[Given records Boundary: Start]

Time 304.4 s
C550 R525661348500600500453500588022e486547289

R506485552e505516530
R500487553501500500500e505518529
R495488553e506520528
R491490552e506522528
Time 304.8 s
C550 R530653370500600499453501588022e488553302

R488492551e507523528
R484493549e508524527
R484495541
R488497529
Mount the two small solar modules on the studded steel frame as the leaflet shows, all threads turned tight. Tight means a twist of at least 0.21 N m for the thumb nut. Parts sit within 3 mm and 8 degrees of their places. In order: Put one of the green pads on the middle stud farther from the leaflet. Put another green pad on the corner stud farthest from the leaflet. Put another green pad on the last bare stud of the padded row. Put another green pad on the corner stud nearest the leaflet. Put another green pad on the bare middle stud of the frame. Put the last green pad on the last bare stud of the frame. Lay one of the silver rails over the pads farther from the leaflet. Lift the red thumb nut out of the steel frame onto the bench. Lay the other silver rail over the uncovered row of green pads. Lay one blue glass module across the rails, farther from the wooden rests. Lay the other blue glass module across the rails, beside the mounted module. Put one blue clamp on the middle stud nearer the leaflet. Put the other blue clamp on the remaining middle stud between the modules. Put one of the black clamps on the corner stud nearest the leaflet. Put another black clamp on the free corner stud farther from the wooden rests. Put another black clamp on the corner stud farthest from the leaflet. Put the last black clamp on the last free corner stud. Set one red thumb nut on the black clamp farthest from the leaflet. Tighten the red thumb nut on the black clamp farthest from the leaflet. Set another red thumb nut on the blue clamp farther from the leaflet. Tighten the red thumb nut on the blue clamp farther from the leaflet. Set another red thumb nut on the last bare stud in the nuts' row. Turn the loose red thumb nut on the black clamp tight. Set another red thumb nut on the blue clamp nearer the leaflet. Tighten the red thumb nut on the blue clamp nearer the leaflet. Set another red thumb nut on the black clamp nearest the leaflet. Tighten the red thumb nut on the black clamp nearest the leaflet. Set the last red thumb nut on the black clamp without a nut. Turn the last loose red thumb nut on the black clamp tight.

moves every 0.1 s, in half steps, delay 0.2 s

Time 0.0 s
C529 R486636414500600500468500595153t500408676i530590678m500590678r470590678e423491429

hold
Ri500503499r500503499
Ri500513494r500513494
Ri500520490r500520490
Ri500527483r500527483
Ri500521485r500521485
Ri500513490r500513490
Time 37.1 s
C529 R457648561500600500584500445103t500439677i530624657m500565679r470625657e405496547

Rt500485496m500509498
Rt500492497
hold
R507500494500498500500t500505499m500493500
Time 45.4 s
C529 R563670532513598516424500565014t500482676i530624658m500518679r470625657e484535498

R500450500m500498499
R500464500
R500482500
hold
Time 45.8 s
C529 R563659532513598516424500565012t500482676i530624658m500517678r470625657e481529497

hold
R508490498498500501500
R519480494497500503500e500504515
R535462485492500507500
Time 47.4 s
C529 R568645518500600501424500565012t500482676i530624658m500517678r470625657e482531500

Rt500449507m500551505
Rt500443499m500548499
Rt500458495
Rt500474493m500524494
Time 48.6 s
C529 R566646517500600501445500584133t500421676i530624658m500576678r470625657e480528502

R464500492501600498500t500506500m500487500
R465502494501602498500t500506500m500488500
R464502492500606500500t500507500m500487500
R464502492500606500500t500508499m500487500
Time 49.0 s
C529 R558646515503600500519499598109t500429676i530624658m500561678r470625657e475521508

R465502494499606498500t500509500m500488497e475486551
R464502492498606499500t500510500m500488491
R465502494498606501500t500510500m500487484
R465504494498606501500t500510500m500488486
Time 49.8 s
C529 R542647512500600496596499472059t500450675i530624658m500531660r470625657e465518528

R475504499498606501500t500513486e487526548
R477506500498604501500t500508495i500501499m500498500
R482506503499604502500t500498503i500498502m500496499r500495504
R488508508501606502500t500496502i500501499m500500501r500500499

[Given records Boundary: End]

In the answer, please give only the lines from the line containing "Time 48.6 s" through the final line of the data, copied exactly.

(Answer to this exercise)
Time 48.6 s
C529 R566646517500600501445500584133t500421676i530624658m500576678r470625657e480528502

R464500492501600498500t500506500m500487500
R465502494501602498500t500506500m500488500
R464502492500606500500t500507500m500487500
R464502492500606500500t500508499m500487500
Time 49.0 s
C529 R558646515503600500519499598109t500429676i530624658m500561678r470625657e475521508

R465502494499606498500t500509500m500488497e475486551
R464502492498606499500t500510500m500488491
R465502494498606501500t500510500m500487484
R465504494498606501500t500510500m500488486
Time 49.8 s
C529 R542647512500600496596499472059t500450675i530624658m500531660r470625657e465518528

R475504499498606501500t500513486e487526548
R477506500498604501500t500508495i500501499m500498500
R482506503499604502500t500498503i500498502m500496499r500495504
R488508508501606502500t500496502i500501499m500500501r500500499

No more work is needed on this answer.